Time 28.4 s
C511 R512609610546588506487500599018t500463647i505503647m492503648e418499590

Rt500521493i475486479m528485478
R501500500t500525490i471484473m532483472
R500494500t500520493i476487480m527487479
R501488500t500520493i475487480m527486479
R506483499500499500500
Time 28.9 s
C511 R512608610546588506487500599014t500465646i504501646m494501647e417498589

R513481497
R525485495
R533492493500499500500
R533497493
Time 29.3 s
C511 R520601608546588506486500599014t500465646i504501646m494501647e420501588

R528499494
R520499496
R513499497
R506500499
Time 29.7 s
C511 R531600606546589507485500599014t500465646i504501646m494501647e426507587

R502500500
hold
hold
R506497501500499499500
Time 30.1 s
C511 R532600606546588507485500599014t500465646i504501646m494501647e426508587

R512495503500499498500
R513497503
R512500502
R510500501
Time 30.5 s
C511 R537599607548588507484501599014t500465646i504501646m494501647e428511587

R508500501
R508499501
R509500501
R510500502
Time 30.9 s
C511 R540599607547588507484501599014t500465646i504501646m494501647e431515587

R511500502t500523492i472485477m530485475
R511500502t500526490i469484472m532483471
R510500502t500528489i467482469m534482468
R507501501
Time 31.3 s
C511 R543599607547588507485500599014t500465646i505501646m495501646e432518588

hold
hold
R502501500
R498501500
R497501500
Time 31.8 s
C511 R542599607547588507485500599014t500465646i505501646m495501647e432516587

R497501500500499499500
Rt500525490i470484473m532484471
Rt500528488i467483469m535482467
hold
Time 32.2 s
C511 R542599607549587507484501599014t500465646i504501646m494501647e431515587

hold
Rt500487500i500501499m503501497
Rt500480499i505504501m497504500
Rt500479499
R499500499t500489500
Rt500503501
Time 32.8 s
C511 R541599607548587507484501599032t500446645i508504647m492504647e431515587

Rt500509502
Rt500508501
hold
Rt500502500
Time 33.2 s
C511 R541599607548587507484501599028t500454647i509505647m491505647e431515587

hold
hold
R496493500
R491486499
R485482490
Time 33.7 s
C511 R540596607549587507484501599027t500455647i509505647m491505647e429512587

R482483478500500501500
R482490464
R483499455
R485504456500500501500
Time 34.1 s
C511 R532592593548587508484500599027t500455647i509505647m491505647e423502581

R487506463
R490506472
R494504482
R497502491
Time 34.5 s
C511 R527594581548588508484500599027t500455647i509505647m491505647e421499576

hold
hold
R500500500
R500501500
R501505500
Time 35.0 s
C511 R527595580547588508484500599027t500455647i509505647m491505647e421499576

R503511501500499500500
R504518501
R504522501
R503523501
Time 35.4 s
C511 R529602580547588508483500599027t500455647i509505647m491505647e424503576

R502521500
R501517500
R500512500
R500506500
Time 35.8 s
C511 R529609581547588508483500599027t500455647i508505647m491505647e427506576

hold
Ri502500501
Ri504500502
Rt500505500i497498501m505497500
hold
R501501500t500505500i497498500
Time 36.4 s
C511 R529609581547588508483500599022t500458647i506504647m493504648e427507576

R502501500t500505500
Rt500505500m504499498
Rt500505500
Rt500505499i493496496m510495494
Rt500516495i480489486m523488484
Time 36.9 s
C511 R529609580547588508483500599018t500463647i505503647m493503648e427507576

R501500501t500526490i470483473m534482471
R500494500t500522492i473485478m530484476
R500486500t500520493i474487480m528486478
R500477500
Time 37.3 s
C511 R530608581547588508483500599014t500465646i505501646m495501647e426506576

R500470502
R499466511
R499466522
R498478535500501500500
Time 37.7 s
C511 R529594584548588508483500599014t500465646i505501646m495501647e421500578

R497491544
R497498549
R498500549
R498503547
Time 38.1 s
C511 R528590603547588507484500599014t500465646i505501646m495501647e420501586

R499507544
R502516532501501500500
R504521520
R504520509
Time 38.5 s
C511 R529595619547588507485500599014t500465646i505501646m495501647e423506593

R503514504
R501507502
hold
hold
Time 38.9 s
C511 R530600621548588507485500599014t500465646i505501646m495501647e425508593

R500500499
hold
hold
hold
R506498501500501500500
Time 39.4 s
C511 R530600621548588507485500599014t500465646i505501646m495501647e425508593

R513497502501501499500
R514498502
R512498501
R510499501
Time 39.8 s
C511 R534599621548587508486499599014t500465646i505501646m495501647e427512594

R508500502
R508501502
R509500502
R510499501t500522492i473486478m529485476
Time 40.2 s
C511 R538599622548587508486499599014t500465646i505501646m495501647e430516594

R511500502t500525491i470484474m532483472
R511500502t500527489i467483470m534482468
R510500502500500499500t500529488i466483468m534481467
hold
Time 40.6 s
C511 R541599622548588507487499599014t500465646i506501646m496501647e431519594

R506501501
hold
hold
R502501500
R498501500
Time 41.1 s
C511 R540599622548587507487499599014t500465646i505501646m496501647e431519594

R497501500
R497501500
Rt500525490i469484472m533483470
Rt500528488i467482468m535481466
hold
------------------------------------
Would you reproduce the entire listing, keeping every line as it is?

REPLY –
Time 28.4 s
C511 R512609610546588506487500599018t500463647i505503647m492503648e418499590

Rt500521493i475486479m528485478
R501500500t500525490i471484473m532483472
R500494500t500520493i476487480m527487479
R501488500t500520493i475487480m527486479
R506483499500499500500
Time 28.9 s
C511 R512608610546588506487500599014t500465646i504501646m494501647e417498589

R513481497
R525485495
R533492493500499500500
R533497493
Time 29.3 s
C511 R520601608546588506486500599014t500465646i504501646m494501647e420501588

R528499494
R520499496
R513499497
R506500499
Time 29.7 s
C511 R531600606546589507485500599014t500465646i504501646m494501647e426507587

R502500500
hold
hold
R506497501500499499500
Time 30.1 s
C511 R532600606546588507485500599014t500465646i504501646m494501647e426508587

R512495503500499498500
R513497503
R512500502
R510500501
Time 30.5 s
C511 R537599607548588507484501599014t500465646i504501646m494501647e428511587

R508500501
R508499501
R509500501
R510500502
Time 30.9 s
C511 R540599607547588507484501599014t500465646i504501646m494501647e431515587

R511500502t500523492i472485477m530485475
R511500502t500526490i469484472m532483471
R510500502t500528489i467482469m534482468
R507501501
Time 31.3 s
C511 R543599607547588507485500599014t500465646i505501646m495501646e432518588

hold
hold
R502501500
R498501500
R497501500
Time 31.8 s
C511 R542599607547588507485500599014t500465646i505501646m495501647e432516587

R497501500500499499500
Rt500525490i470484473m532484471
Rt500528488i467483469m535482467
hold
Time 32.2 s
C511 R542599607549587507484501599014t500465646i504501646m494501647e431515587

hold
Rt500487500i500501499m503501497
Rt500480499i505504501m497504500
Rt500479499
R499500499t500489500
Rt500503501
Time 32.8 s
C511 R541599607548587507484501599032t500446645i508504647m492504647e431515587

Rt500509502
Rt500508501
hold
Rt500502500
Time 33.2 s
C511 R541599607548587507484501599028t500454647i509505647m491505647e431515587

hold
hold
R496493500
R491486499
R485482490
Time 33.7 s
C511 R540596607549587507484501599027t500455647i509505647m491505647e429512587

R482483478500500501500
R482490464
R483499455
R485504456500500501500
Time 34.1 s
C511 R532592593548587508484500599027t500455647i509505647m491505647e423502581

R487506463
R490506472
R494504482
R497502491
Time 34.5 s
C511 R527594581548588508484500599027t500455647i509505647m491505647e421499576

hold
hold
R500500500
R500501500
R501505500
Time 35.0 s
C511 R527595580547588508484500599027t500455647i509505647m491505647e421499576

R503511501500499500500
R504518501
R504522501
R503523501
Time 35.4 s
C511 R529602580547588508483500599027t500455647i509505647m491505647e424503576

R502521500
R501517500
R500512500
R500506500
Time 35.8 s
C511 R529609581547588508483500599027t500455647i508505647m491505647e427506576

hold
Ri502500501
Ri504500502
Rt500505500i497498501m505497500
hold
R501501500t500505500i497498500
Time 36.4 s
C511 R529609581547588508483500599022t500458647i506504647m493504648e427507576

R502501500t500505500
Rt500505500m504499498
Rt500505500
Rt500505499i493496496m510495494
Rt500516495i480489486m523488484
Time 36.9 s
C511 R529609580547588508483500599018t500463647i505503647m493503648e427507576

R501500501t500526490i470483473m534482471
R500494500t500522492i473485478m530484476
R500486500t500520493i474487480m528486478
R500477500
Time 37.3 s
C511 R530608581547588508483500599014t500465646i505501646m495501647e426506576

R500470502
R499466511
R499466522
R498478535500501500500
Time 37.7 s
C511 R529594584548588508483500599014t500465646i505501646m495501647e421500578

R497491544
R497498549
R498500549
R498503547
Time 38.1 s
C511 R528590603547588507484500599014t500465646i505501646m495501647e420501586

R499507544
R502516532501501500500
R504521520
R504520509
Time 38.5 s
C511 R529595619547588507485500599014t500465646i505501646m495501647e423506593

R503514504
R501507502
hold
hold
Time 38.9 s
C511 R530600621548588507485500599014t500465646i505501646m495501647e425508593

R500500499
hold
hold
hold
R506498501500501500500
Time 39.4 s
C511 R530600621548588507485500599014t500465646i505501646m495501647e425508593

R513497502501501499500
R514498502
R512498501
R510499501
Time 39.8 s
C511 R534599621548587508486499599014t500465646i505501646m495501647e427512594

R508500502
R508501502
R509500502
R510499501t500522492i473486478m529485476
Time 40.2 s
C511 R538599622548587508486499599014t500465646i505501646m495501647e430516594

R511500502t500525491i470484474m532483472
R511500502t500527489i467483470m534482468
R510500502500500499500t500529488i466483468m534481467
hold
Time 40.6 s
C511 R541599622548588507487499599014t500465646i506501646m496501647e431519594

R506501501
hold
hold
R502501500
R498501500
Time 41.1 s
C511 R540599622548587507487499599014t500465646i505501646m496501647e431519594

R497501500
R497501500
Rt500525490i469484472m533483470
Rt500528488i467482468m535481466
hold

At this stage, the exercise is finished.